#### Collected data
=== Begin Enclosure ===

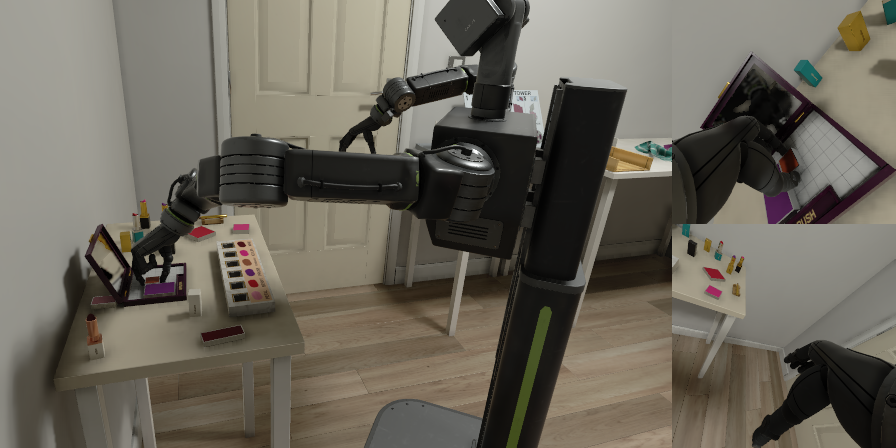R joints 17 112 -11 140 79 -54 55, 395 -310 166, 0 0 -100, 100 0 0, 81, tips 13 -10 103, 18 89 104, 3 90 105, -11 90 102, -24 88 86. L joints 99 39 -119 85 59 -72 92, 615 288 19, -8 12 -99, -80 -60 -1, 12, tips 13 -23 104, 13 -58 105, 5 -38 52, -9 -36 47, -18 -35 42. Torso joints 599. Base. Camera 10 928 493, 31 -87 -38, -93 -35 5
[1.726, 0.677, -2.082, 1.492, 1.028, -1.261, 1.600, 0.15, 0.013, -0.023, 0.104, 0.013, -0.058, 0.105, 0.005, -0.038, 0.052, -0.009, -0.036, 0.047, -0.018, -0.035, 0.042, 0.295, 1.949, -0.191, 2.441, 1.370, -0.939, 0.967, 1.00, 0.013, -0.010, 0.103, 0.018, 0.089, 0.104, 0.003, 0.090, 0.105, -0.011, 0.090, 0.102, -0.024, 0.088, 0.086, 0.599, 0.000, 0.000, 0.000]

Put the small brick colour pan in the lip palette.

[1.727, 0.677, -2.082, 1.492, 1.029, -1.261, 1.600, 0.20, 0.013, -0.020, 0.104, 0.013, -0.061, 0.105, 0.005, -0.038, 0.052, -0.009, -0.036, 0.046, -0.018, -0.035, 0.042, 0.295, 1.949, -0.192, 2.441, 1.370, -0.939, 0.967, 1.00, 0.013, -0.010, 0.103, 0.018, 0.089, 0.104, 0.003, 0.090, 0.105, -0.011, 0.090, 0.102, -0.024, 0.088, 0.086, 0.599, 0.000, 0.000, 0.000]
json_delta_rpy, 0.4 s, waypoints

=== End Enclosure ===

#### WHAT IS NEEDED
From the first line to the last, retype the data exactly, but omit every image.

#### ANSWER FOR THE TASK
R joints 17 112 -11 140 79 -54 55, 395 -310 166, 0 0 -100, 100 0 0, 81, tips 13 -10 103, 18 89 104, 3 90 105, -11 90 102, -24 88 86. L joints 99 39 -119 85 59 -72 92, 615 288 19, -8 12 -99, -80 -60 -1, 12, tips 13 -23 104, 13 -58 105, 5 -38 52, -9 -36 47, -18 -35 42. Torso joints 599. Base. Camera 10 928 493, 31 -87 -38, -93 -35 5
[1.726, 0.677, -2.082, 1.492, 1.028, -1.261, 1.600, 0.15, 0.013, -0.023, 0.104, 0.013, -0.058, 0.105, 0.005, -0.038, 0.052, -0.009, -0.036, 0.047, -0.018, -0.035, 0.042, 0.295, 1.949, -0.191, 2.441, 1.370, -0.939, 0.967, 1.00, 0.013, -0.010, 0.103, 0.018, 0.089, 0.104, 0.003, 0.090, 0.105, -0.011, 0.090, 0.102, -0.024, 0.088, 0.086, 0.599, 0.000, 0.000, 0.000]

Put the small brick colour pan in the lip palette.

[1.727, 0.677, -2.082, 1.492, 1.029, -1.261, 1.600, 0.20, 0.013, -0.020, 0.104, 0.013, -0.061, 0.105, 0.005, -0.038, 0.052, -0.009, -0.036, 0.046, -0.018, -0.035, 0.042, 0.295, 1.949, -0.192, 2.441, 1.370, -0.939, 0.967, 1.00, 0.013, -0.010, 0.103, 0.018, 0.089, 0.104, 0.003, 0.090, 0.105, -0.011, 0.090, 0.102, -0.024, 0.088, 0.086, 0.599, 0.000, 0.000, 0.000]
json_delta_rpy, 0.4 s, waypoints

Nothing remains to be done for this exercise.